Nuestra democracia ha alcanzado un grado de madurez como para poder afrontar decisiones como ésta, impensable en otros momentos en que estaban en peligro las libertades

 

- ¿Y qué cree que debe hacerse ahora con el Valle de los Caídos?

El Grupo Parlamentario Socialista del Congreso de los Diputados presentó una Proposición de Ley de Memoria Histórica en la que, además de plantear reformas y actualizaciones de la Ley de 2007, aborda el qué hacer con el Valle de los Caídos. Entre otras cosas, se plantea la derogación de los decretos -entre ellos, el de la Fundación de la Santa Cruz- que hasta ahora han regulado el Valle de los Caídos y el establecimiento de un nuevo marco jurídico de regulación. El Valle de los Caídos es un cementerio civil que hay que dignificar. Ha de ser un lugar de memoria de las víctimas de la Guerra Civil y el franquismo en el que debe explicarse su significado en el contexto de la dictadura y el nacionalcatolicismo, su construcción, y ha de ser impulsor del reconocimiento y dignificación de aquellos cuyos restos se encuentren allí inhumados. Se deben de atender las reclamaciones y peticiones de exhumación por parte de los familiares de las víctimas que soliciten su devolución y técnicamente sea posible.

- Las asociaciones memorialistas hablan sólo de un punto y seguido con la exhumación de Franco. ¿Cuál debería ser, a su juicio, el siguiente paso urgente en materia de memoria?

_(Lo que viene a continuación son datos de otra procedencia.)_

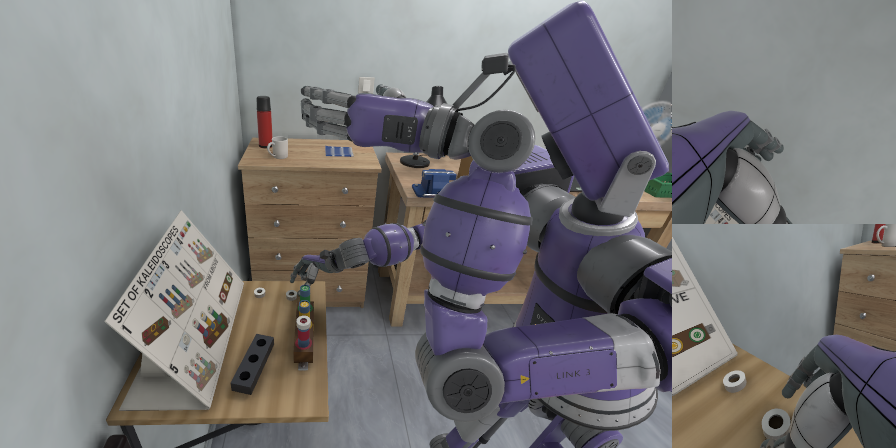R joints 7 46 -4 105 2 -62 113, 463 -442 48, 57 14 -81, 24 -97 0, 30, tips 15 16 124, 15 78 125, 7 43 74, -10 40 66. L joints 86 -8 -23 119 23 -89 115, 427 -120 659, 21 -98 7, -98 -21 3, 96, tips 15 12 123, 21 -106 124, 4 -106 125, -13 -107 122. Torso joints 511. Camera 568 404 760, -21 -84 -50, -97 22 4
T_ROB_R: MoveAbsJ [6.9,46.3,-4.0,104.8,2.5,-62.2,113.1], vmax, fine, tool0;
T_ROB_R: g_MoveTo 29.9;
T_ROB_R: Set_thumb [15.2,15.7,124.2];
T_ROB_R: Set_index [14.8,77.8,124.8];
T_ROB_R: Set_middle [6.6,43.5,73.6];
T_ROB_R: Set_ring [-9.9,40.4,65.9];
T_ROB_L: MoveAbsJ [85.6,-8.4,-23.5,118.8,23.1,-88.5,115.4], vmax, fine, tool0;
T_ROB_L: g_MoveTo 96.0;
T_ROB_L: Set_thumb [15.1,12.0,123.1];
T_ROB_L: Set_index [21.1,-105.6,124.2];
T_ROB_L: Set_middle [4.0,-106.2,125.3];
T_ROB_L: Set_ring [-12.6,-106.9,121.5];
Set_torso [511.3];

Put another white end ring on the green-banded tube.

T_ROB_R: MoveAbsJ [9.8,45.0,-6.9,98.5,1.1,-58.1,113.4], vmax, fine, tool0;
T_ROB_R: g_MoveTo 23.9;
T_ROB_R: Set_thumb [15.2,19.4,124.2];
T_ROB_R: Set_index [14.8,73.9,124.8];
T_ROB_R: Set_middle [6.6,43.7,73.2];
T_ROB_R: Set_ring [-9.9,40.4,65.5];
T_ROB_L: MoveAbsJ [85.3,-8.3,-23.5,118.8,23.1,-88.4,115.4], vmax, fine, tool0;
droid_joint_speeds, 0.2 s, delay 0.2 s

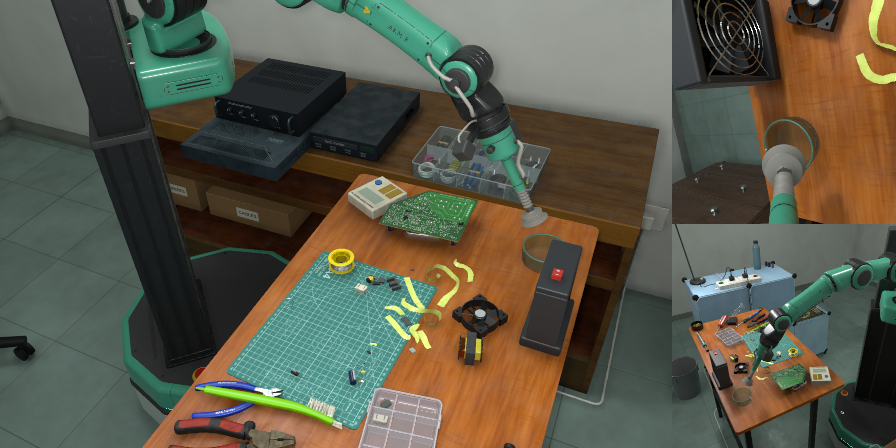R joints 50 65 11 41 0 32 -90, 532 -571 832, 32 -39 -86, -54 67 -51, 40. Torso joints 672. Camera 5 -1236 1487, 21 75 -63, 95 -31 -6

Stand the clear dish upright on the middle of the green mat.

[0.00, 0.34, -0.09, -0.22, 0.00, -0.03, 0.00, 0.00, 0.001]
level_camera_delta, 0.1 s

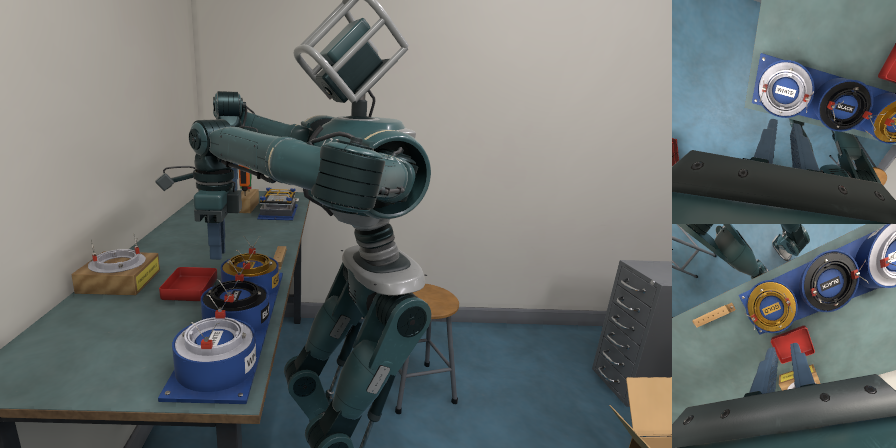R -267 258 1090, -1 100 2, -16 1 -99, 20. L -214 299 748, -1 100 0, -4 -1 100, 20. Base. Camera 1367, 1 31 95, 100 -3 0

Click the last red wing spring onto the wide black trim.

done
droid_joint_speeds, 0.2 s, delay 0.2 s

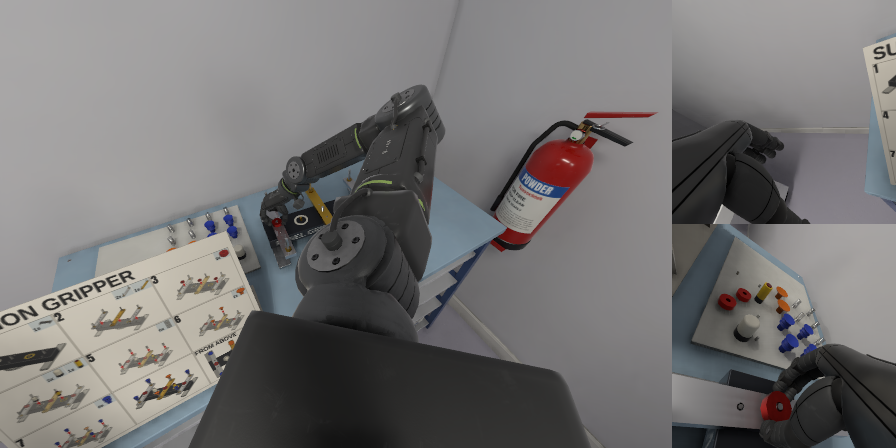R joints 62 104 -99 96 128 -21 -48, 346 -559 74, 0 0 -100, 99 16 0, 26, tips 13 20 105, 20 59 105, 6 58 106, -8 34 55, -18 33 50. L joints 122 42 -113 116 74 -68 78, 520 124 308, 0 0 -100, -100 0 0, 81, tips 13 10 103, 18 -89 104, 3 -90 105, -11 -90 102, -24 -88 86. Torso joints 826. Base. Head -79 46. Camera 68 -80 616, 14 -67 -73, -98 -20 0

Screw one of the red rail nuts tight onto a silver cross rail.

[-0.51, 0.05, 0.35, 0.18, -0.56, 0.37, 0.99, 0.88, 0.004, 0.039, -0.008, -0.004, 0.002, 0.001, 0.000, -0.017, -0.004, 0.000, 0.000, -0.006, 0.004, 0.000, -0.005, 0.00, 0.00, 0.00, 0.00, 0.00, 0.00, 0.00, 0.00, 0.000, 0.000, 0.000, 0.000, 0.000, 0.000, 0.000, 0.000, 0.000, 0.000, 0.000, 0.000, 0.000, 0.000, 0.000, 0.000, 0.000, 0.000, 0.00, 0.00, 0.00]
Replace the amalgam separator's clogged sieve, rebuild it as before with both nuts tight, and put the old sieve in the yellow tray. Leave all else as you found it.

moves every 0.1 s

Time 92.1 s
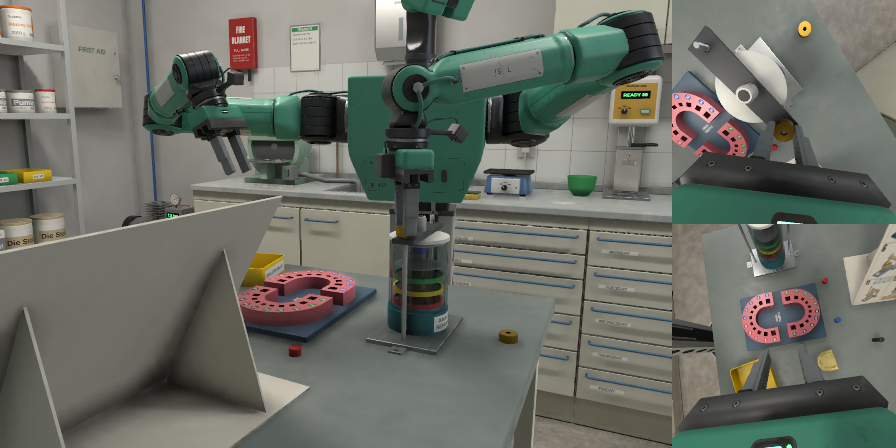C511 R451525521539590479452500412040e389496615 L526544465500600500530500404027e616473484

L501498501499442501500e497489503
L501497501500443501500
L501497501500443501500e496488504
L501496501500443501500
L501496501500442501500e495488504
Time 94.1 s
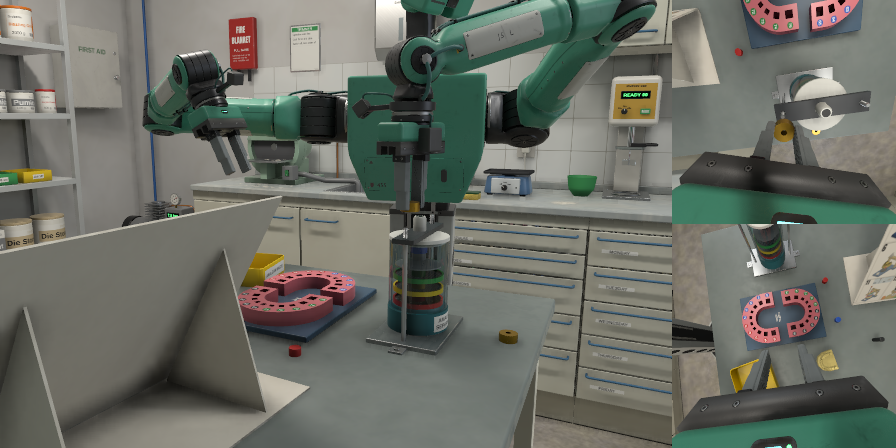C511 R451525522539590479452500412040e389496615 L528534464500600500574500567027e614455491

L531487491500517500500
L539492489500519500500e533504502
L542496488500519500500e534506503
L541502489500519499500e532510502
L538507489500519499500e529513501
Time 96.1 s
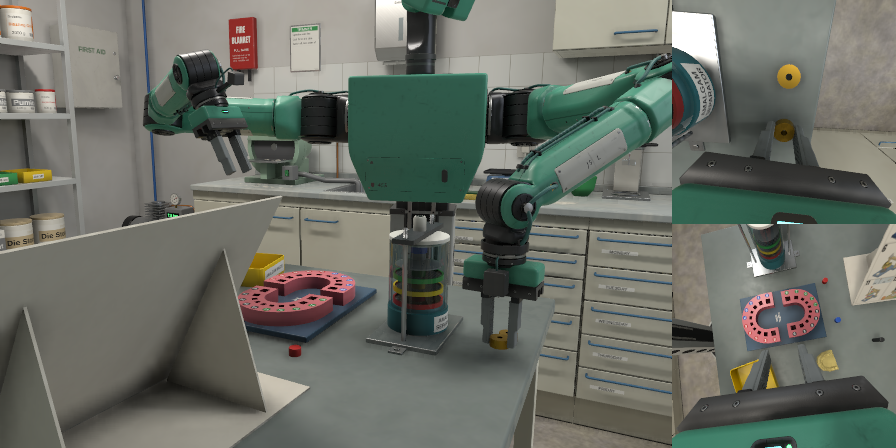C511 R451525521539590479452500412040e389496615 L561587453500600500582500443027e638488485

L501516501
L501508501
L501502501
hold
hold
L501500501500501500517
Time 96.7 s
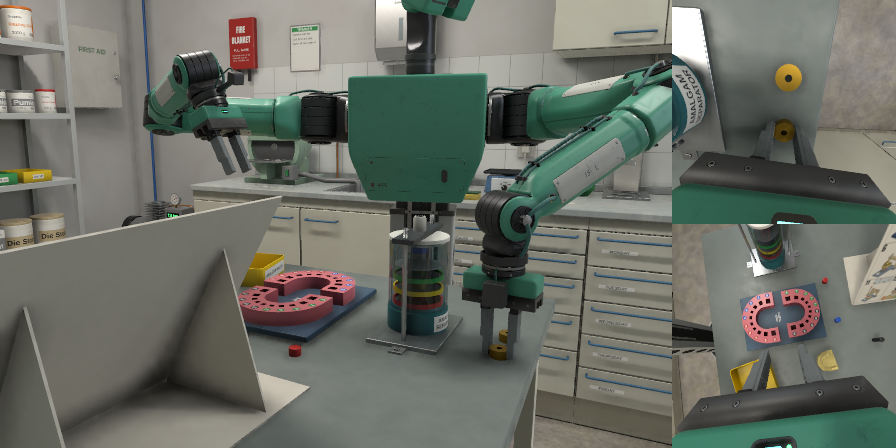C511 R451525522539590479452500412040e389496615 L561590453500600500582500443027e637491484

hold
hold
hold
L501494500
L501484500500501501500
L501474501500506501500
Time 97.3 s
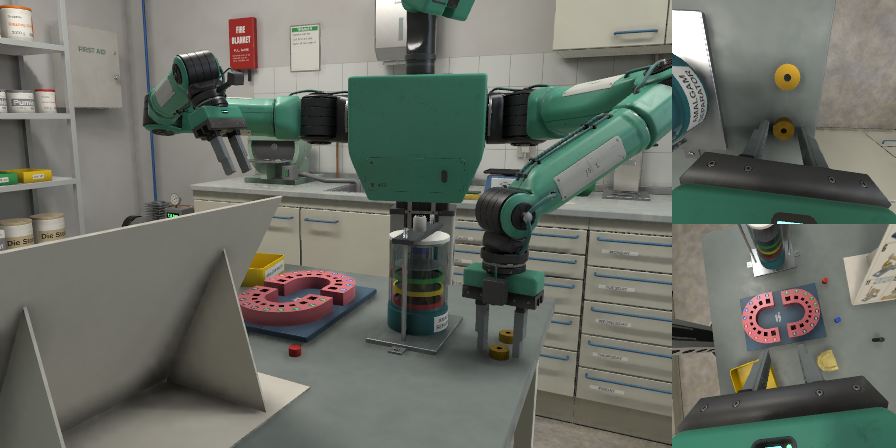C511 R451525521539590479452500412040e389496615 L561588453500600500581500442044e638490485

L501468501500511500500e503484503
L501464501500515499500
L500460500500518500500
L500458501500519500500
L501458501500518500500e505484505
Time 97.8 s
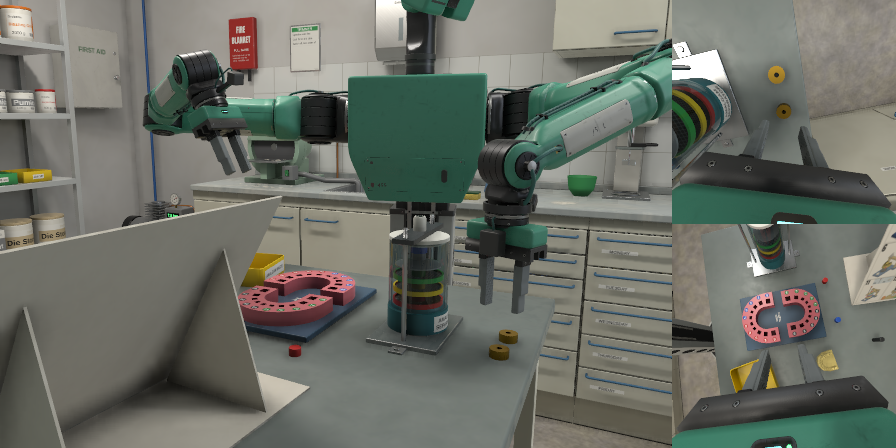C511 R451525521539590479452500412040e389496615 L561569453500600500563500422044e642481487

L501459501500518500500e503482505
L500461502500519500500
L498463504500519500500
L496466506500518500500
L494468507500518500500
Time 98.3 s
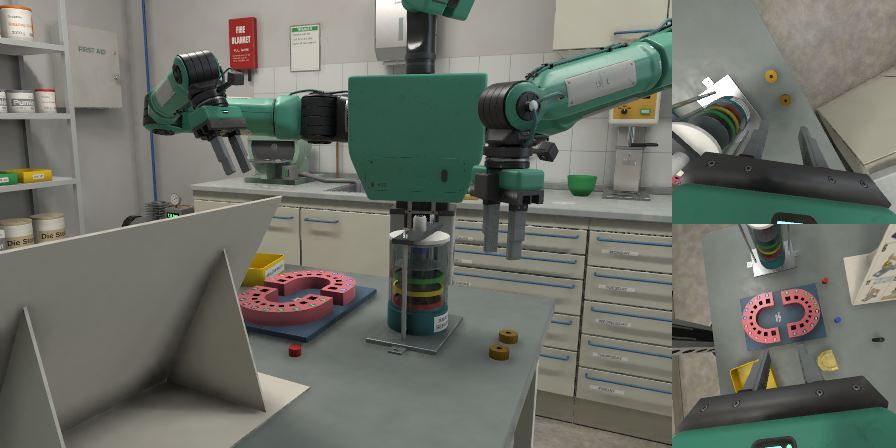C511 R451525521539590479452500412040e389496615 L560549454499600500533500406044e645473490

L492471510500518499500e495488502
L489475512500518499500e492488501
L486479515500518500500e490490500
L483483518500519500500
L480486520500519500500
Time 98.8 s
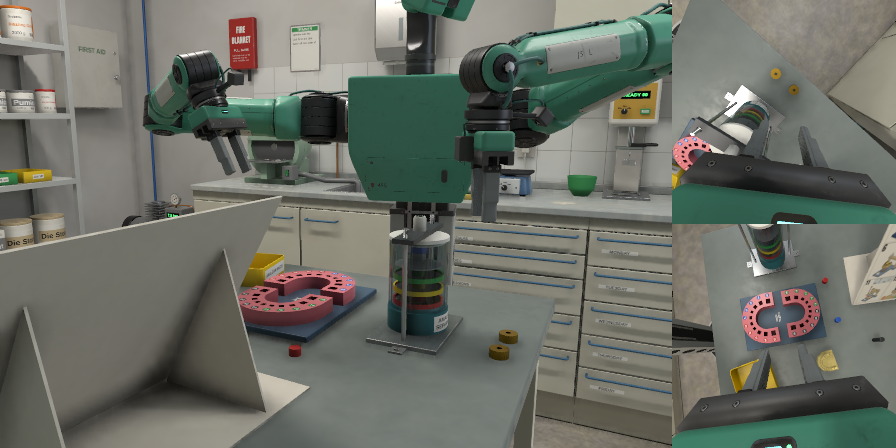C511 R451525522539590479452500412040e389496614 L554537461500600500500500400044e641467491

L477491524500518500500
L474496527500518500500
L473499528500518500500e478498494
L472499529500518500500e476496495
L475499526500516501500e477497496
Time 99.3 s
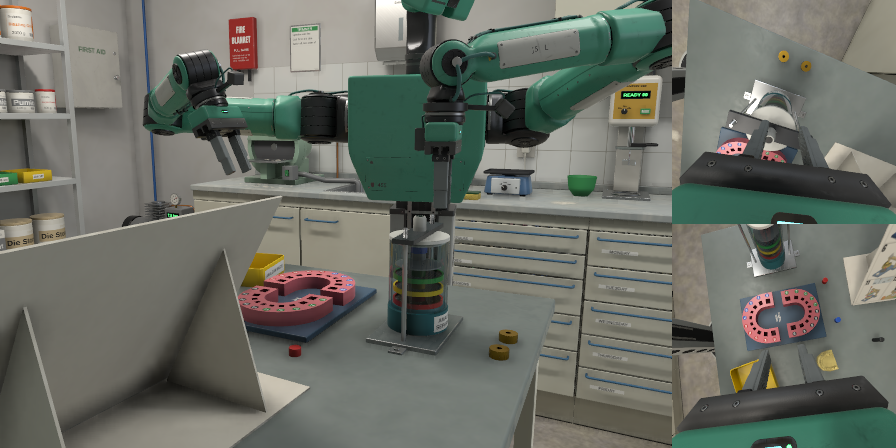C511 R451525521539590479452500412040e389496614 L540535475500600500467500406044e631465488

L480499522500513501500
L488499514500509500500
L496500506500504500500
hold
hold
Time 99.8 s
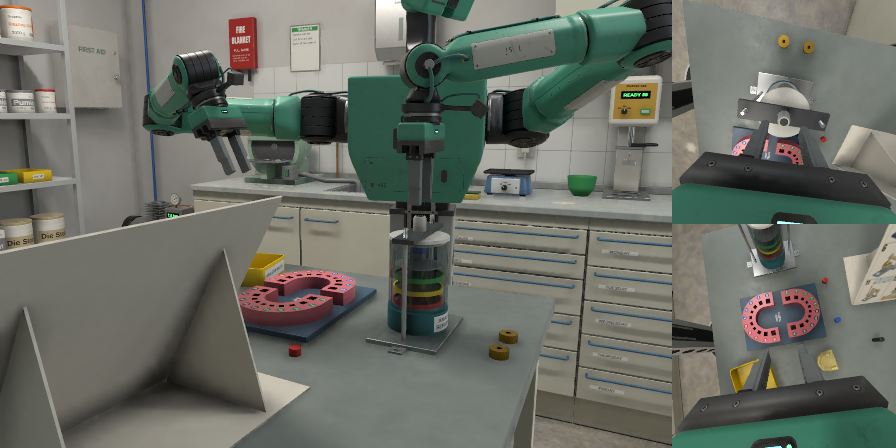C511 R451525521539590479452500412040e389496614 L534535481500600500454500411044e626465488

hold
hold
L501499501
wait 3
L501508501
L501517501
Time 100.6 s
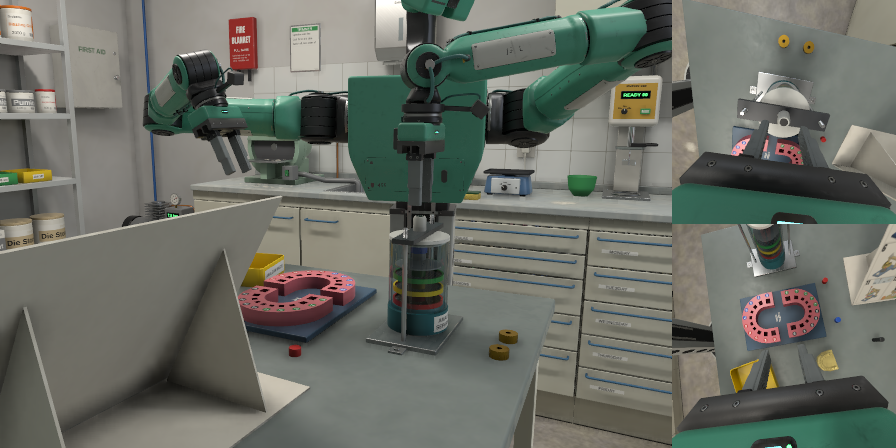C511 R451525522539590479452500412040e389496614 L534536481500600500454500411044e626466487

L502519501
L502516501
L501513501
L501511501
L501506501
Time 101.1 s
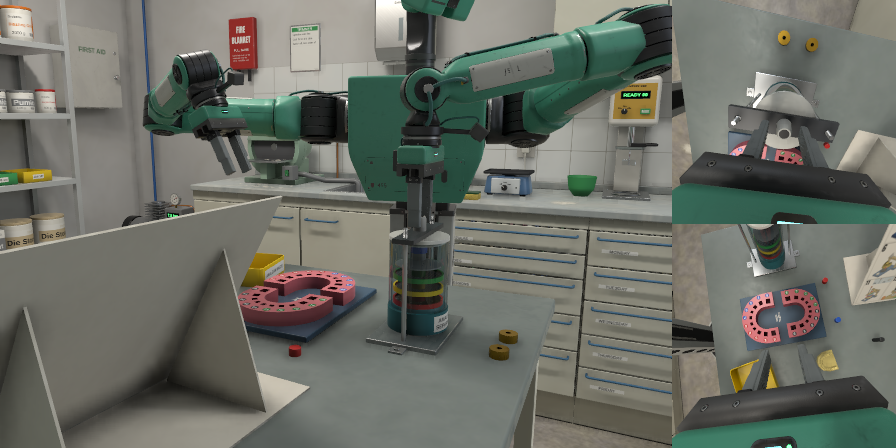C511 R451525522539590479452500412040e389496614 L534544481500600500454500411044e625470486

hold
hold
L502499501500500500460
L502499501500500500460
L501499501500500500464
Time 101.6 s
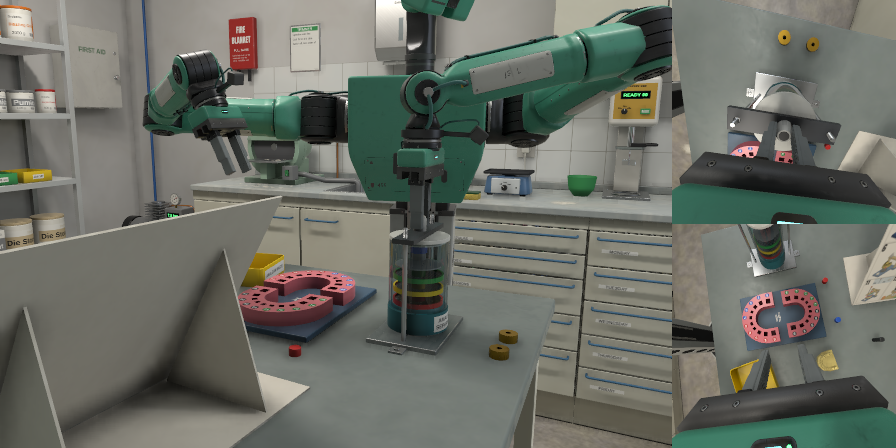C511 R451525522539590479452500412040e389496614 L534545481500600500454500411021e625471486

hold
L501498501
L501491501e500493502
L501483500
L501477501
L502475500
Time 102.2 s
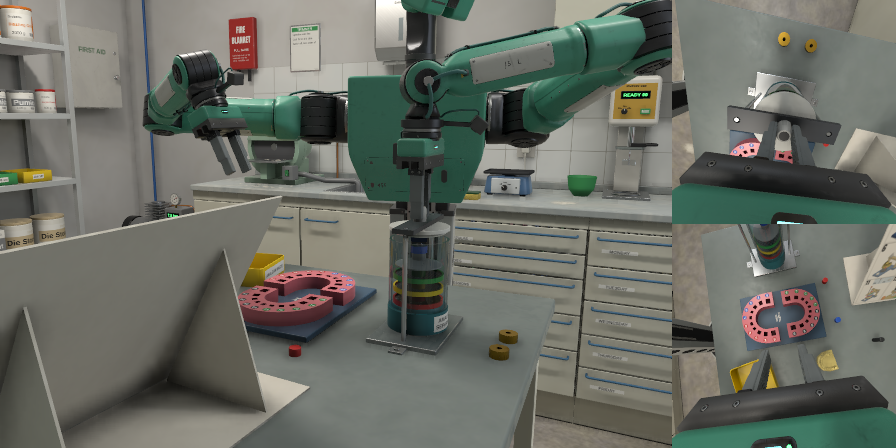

- Creo que la tarea más urgente es abordar la exhumación de los cadáveres que quedan en fosas comunes para poder entregarlos a sus familiares para que les den digna sepultura. Es una tarea que hay que abordarla bajo el liderazgo del Estado. Desde el Ministerio de Justicia y desde su Dirección General para la Memoria Histórica se han puesto las bases para conocer el estado actual de la situación de las fosas y se va a intervenir inmediatamente en 13 de ellas de 4 diferentes comunidades autónomas en un avance del plan de choque. El compromiso del PSOE es abordarlo en planes cuatrienales. En una legislatura y media, según indica el informe elaborado para el Ministerio, podría ponerse fin a las exhumaciones. Esto no es una cuestión de izquierdas ni derechas es una cuestión de humanidad, de derechos humanos, sistemáticamente demandada por Naciones Unidas al Estado Español.